Однажды, несколько лет назад, Отец-Сын-Вдохновитель лично посетил управление. Подготовкой занимались всерьез, и когда лучезарный гость вошел в лифт, по рации передали команду в машинное отделение на крыше, где шесть дюжих милиционеров вручную — лебедкой — подняли кабину лифта на второй этаж, где находился кабинет Эргашева.
— Почти ничего, устоз. Сабирджон Артыков после своего освобождения сильно изменился. Со старыми друзьями, сверстниками почти не общался. Видели его как-то в солидной компании, в ресторане. Все были хорошо одеты, наели и напили на крупную сумму.
— А еще?
— Одежда у него импортная, вы заметили. Куплена на чеки. Нарижняк, следователь, на совещании сказал, что Сабирджона опознали продавцы магазина «Березка», он приезжал туда вместе с неизвестным мужчиной. Мы считаем, что Артыков был у него телохранителем.
— Как его характеризуют?
— Неровным. Но в целом-то парень был неплохой. Пробовал сочинять песни, играл на гитаре, писал стихи…
— Как там наши ребята в розыске?
— Все нормально, устоз.
— Ты чем-то расстроен?
Какаджан приблизил загорелое, с малозаметными оспинками, привыкшее оставаться бесстрастным, лицо, тяжело вздохнул:
— Новость для вас не очень приятная, но, думаю, лучше предупредить. На вас зарегистрировано уголовное дело…

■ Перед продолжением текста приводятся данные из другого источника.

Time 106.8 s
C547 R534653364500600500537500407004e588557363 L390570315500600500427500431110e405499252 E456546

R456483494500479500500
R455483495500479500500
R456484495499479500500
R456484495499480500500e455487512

— По поводу нового двигателя?
— Да. Насколько мог, я объяснил про вас Нарижняку, но ведь вы знаете: прокуратура! Им кажется, что мы в милиции все — одно целое, все заодно. Что вы, что Гапуров…
— Будем надеяться на лучшее, — пожал плечами Тура.
— Все же я беспокоюсь за вас, устоз. Следователь возбудил по сто сорок девятой части первой. Как злоупотребление должностным положением. Я слышал, как Равшан Гапуров водителю обещал, что его не возьмут под стражу, если он будет показывать, будто вы были в курсе. Но, как мне кажется, Алик держится пока. Вы бы сходили к Нарижняку. Мало ли как обернется? Хотите, я с ним поговорю, устоз? Прямо сейчас!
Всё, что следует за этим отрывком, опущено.